Basic Guidelines For Completing The Square

guideline 1 - - We may add only zero, i.e. if we add a number somewhere, we are required to also subtract the same number.
Now, this can get confusing if you are not paying attention since there are actually two way to do this. First, is to add and subtract the same number on the same side of the equal sign. For example, in \(2x=7 \to 2x+a-a=7\), we added and subtracted a on the left of the equal sign. This is the best way to do it and, in our opinion, the most understandable. When you are working problems and, especially when you are first learning this technique, it is always best to think about it this way.

This second way is equivalent but looks a bit different. Instead of adding and subtracting the same number on one side of the equal sign, some instructors teach to add the same number on both sides, like this \(2x=7 \to 2x+a=7+a\).

The key is to choose one way and stick with it. Don't try to go back and forth or do both. That's where the confusion comes in.

guideline 2 - - We may multiply by only one, i.e. if we multiply by a number somewhere, we must also divide by the same number.
Just like the first guideline, this can get confusing too, for the exact same reason. The first and best way is to multiply by the same number on one side of the equal sign. It looks like this \(2x=7 \to 2x(b/b)=7\). Notice, that we multiplied and divided by the same number b on the left side.

Of course, we could also multiply both sides of the equal sign by the same number, like this \(2x=7 \to 2x(b)=7(b)\), which is equivalent. The point is to choose one or the other and stick with it. Then, when someone shows you the other way, go back to the way you understand and notice the equivalency.

key to guidelines 1 and 2 - - Now, here is the key to getting your head around the previous two guidelines. If you have an equal sign, think of it as a scale with two sides and the equal sign is the pole in between, like this picture. When you are given an equation in a problem statement, the equation is balanced. Your job is to keep it balanced. The only way to do that is to either not change the weight on one side or by changing the weight on both sides by the same amount.
Of course, if you have no equal sign, your only choice is add/multiply the same number to the equation. So the first technique in both of the first two guidelines works with or without an equal sign. This is another great reason to learn it that way first.

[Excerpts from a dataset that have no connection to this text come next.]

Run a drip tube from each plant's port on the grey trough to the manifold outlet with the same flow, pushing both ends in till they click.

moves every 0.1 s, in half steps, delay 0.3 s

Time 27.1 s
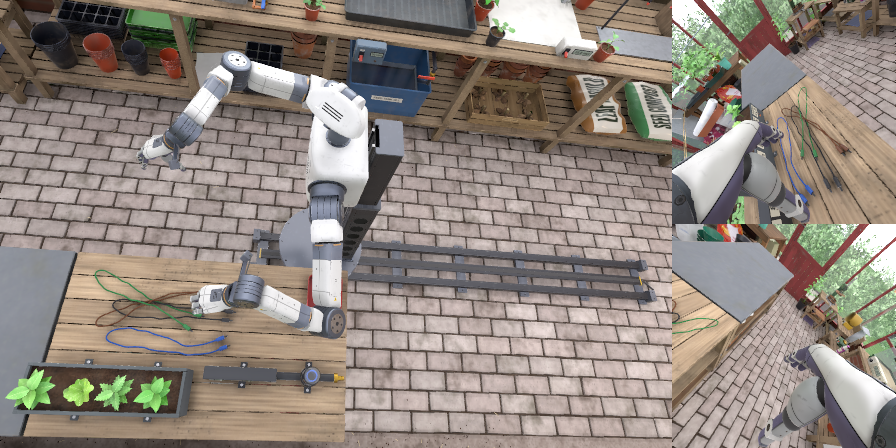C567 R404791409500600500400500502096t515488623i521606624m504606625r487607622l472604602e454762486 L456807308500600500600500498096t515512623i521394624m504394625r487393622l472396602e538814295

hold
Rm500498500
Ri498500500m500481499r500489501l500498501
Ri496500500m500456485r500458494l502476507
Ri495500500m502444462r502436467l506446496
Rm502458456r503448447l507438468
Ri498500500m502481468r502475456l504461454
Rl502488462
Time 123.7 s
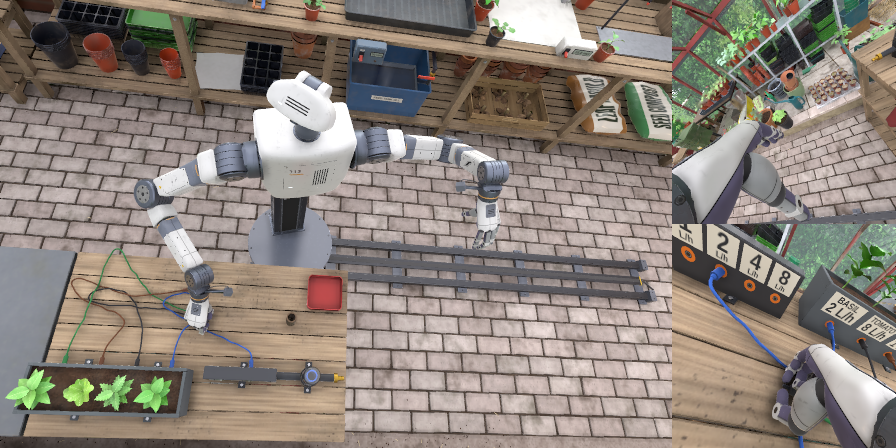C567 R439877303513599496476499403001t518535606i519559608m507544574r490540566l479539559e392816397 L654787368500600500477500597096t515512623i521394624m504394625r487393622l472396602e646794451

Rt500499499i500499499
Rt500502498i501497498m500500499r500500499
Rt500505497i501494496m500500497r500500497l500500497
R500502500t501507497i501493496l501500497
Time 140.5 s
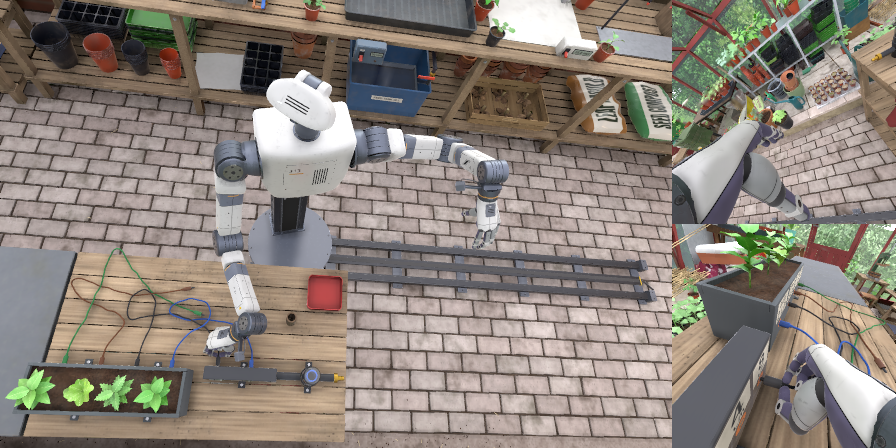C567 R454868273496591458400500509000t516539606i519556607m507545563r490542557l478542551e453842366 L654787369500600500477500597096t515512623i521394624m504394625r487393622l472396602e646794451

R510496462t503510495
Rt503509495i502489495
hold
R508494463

guideline 3 - - Completing the square works only on polynomials whose highest power is \(2\). However, you can sometimes use substitution to get your expression in this form or you can isolate the squared the part of the equation to then be able to use this technique. A quick example of the last idea is if you have an expression like \( 6x^3-36x^2 \), you can factor out an x first to get \( x(6x^2-36x) \) and complete the square on the inside expression.

There are additional guidelines which we explain by working through the next example.

Example - - Complete the square on the expression \( 2x^2-12x \).

First, there must always, always, always, without exception, be a positive one coefficient on the \( x^2 \) term (guideline 4). That means we need to factor out a \(2\) to get \( 2(x^2-6x) \).
Now we take the coefficient of the x-term, which is \(-6\) (notice I took the sign too; you'll see why in a minute) and we divide the \( -6 \) by \(2\) and square it, like this \(\displaystyle{ \left(\frac{-6}{2}\right)^2 = (-3)^2 = 9}\). Okay, then we take that \(9\) and add it and subtract it INSIDE the parentheses to get \( 2(x^2-6x+9-9) \).

Now you are saying to yourself, this instructor is crazy. You didn't really do anything. Aha! That's correct (not about the crazy part but about the part that we didn't do anything). We didn't change the problem. That is important. We don't want to change the problem. By adding and subtracting the same number, we are essentially adding zero. That's good.

Notice we emphasized that both operations had to happen inside the parentheses (guideline 5). Because of the \(2\) that we factored out, if we did one inside and one outside, we would be adding on the inside by \(18\) and subtracting on the outside by \(9\). This would change the problem and our answer would be end up being incorrect. So, we added and subtracted by \(9\), both inside the parentheses.

Okay, now we are going to take the \(9\) we added and associate it with the terms with x in them. Look closely. \( x^2-6x+9=(x-3)^2 \) Because of the way we got the number \(9\) (by dividing by two and squaring) this creates a squared term, thus 'completing' the square. Do you see that?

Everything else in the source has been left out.